Wednesday, April 18, 2012

Cognitive Defusion

Acceptance and Commitment Therapy (ACT) is one of the so-called "Third Wave" cognitive-behavioral approaches. Unlike previous iterations, which focused on removing or correcting a thought, behavior, or emotional response, third wave approaches integrate mindfulness to increase acceptance of problematic thoughts and emotions while developing adaptive strategies for interacting with the world (DBT is another third wave approach).

One of the ideas from ACT that I find particularly interesting is "cognitive defusion." To understand it, it helps to begin with the opposite: "Cognitive fusion." Basically, cognitive fusion occurs when we see a thought as literal truth, rather than a thought produced by our mind. We're like fish swimming in water without realizing they're under wanter. We become so immersed in our thoughts that we aren't really aware of them being thoughts. Often, that means that our evaluations of events feel as real and unchangeable as the event itself.

Sometimes, perhaps even most of the time, cognitive fusion isn't actually problematic. Our thoughts are helpful, or at least not harmful, and we go about our lives fairly successfully, all while thinking our thoughts are "true." However, sometimes cognitive fusion is both problematic, and harmful. The types of thoughts most likely to cause such problems are evaluation, and self-conceptualization. For example, someone who is fused to the thought "I am a bad student" is likely to act as if he or she is a bad student, and end up with a self-fulfilling prophecy.

If we think about the kind of thoughts that clients bring into therapy, we're likely to find all kinds of examples where taking a thought as fact adds to clients' suffering. Even something as simple as thinking "I am depressed" is problematic if it causes us to identify ourselves with depression.

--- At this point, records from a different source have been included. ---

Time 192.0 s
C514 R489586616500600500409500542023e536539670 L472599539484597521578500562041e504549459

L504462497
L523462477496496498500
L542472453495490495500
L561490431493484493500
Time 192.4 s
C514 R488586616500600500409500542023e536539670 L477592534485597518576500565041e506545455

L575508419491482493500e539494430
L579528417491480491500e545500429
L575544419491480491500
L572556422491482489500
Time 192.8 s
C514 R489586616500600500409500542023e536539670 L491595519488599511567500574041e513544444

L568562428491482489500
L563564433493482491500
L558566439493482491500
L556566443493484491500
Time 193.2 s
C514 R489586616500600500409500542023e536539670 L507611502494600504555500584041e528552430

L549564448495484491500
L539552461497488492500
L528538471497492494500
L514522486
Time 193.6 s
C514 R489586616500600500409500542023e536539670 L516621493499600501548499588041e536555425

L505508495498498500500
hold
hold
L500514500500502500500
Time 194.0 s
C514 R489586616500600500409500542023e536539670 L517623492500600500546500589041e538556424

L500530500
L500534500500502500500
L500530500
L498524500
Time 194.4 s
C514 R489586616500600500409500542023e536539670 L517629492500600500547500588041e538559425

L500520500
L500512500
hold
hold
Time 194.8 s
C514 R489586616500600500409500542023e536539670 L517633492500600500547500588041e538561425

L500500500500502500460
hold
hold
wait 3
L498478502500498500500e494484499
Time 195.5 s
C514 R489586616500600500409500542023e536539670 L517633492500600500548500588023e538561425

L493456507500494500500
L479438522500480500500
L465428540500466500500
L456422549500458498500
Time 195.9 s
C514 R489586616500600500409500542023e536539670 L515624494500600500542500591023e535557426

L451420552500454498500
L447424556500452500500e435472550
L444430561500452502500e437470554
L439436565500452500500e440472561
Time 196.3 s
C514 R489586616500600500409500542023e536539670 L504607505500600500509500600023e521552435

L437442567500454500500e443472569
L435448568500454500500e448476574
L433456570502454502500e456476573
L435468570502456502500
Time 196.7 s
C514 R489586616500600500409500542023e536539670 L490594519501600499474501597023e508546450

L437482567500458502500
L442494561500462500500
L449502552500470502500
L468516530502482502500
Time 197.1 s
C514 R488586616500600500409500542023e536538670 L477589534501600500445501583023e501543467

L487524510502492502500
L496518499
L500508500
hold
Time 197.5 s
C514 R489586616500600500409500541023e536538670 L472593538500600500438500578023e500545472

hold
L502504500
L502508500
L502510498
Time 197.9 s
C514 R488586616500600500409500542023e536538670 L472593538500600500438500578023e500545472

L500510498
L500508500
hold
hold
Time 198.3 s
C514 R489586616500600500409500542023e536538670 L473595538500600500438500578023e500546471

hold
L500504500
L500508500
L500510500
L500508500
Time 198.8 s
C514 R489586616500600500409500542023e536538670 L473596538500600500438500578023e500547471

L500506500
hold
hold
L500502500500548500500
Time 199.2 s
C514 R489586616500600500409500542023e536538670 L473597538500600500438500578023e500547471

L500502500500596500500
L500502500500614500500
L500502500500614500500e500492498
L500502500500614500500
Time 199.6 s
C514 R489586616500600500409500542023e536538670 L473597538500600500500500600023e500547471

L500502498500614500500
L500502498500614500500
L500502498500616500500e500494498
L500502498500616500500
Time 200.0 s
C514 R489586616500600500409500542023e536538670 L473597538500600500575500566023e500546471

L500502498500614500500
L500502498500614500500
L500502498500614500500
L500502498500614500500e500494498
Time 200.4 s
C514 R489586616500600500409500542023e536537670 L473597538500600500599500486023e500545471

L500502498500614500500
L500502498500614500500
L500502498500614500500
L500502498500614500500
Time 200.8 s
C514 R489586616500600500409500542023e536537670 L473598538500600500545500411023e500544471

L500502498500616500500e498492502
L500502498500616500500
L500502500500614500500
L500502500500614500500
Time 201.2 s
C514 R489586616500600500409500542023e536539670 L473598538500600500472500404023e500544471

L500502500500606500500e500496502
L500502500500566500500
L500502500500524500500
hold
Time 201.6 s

Believing the thought "I can't deal with panic" is likely to make someone desperate to avoid panic - an avoidance that can give rise to agoraphobia.

Since trying not to have these kinds of thoughts paradoxically causes them to happen, we have to instead learn to have the thoughts while also recognizing that they are thoughts rather than facts or literal truths - we have to defuse from the thoughts. Cognitive defusion teaches us to notice the process of thinking, so that we don't get swept up in our thoughts and allow them to define our reality.

Cognitive defusion begins with observing our own inner experiences (mindfulness), and labeling thoughts as thoughts, emotions as emotions, sensations as sensations, memories as memories, and urges to act as urges to act. So, instead of "I am depressed," we would think "I am having the feeling that I'm depressed," and instead of "I can't deal with panic," we would think "I am having the thought that I can't deal with panic." It is also helpful to distinguish thoughts that are descriptive (my desk is wooden) from thoughts that are evaluative (my desk is ugly).

Once we are aware of these inner experiences, there are several strategies to further defuse from them: We can try to objectify them by imagining them as external objects or beings. We can remove the emotional impact of the thought by turning it into just words - for example, by saying the words over and over, or very slowly, or in a funny voice, or as a song. We might imagine the thoughts as a radio broadcast, or internet pop-up ads. The idea is to turn the words of the thought into something you notice, but don't have to believe or disbelieve.

What do you think about this idea of cognitive defusion. What ideas do you have about how to defuse?